Students at Eastern Washington University’s Sigma Phi Epsilon fraternity engaged in the effort for the first of what they hope will be a regular and ongoing tribute with “Operation Not Forgotten.”
“In honor of Memorial Day we just wanted to give thanks to the fallen service members who have given us the freedom to be here today,” fraternity spokesman Kyle Dodson said.
The house has residents who are currently serving in the Army and Marine Corps Reserve and the National Guard, Dodson said. House members thought this was the right way, and time, to raise awareness in the community that Memorial Day is not just a regular day away from work but that people have sacrificed for it.
“So far it’s been a success and everyone likes it so I think it’s a new tradition we stumbled on,” Dodson said.

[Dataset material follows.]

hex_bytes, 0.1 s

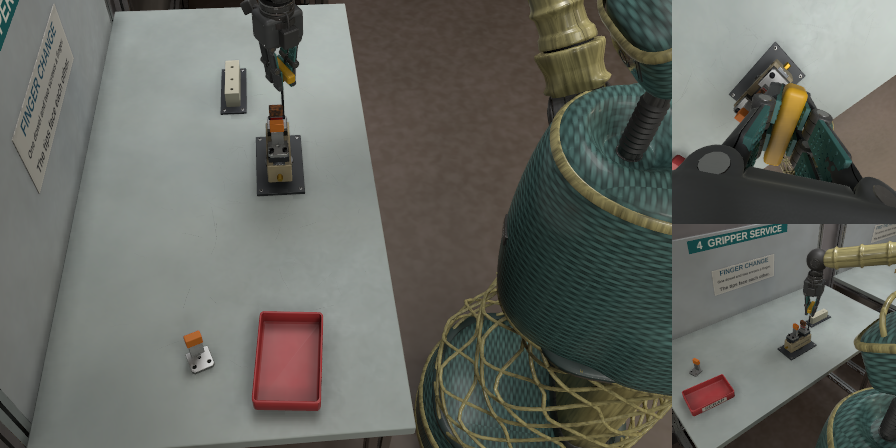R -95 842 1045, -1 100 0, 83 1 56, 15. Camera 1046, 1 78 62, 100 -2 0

The effort included making 6,805 red, white and blue ribbons to commemorate each individual soldier that has fallen in Operation Enduring Freedom and Operation Iraqi Freedom, fraternity member and one of the event organizers, Hunter Ringsage said.
“Overall on campus, everyone has been accepting,” Dodson said.
A second and very noticeable part of the observance was the placing of 148 American flags on the front lawn of the fraternity. The flags indicate the number of Washington state residents who had died in wars in Afghanistan and Iraq, Ringsage said.
“We have a very patriotic house, we’ve done the haunted house before,” Ringsage said. All proceeds from that activity went to the Wounded Warrior Project.
Besides distributing ribbons across the EWU campus and throughout the community, the Cheney School District took 500 last Friday to distribute.
The reaction to Operation Not Forgotten has been positive, but when asked, Dodson said, “It’s funny you say that, we set out the flags at 5 a.m., but earlier, about 2 a.m. someone came by the house and littered the grounds with bags of newspaper clippings.”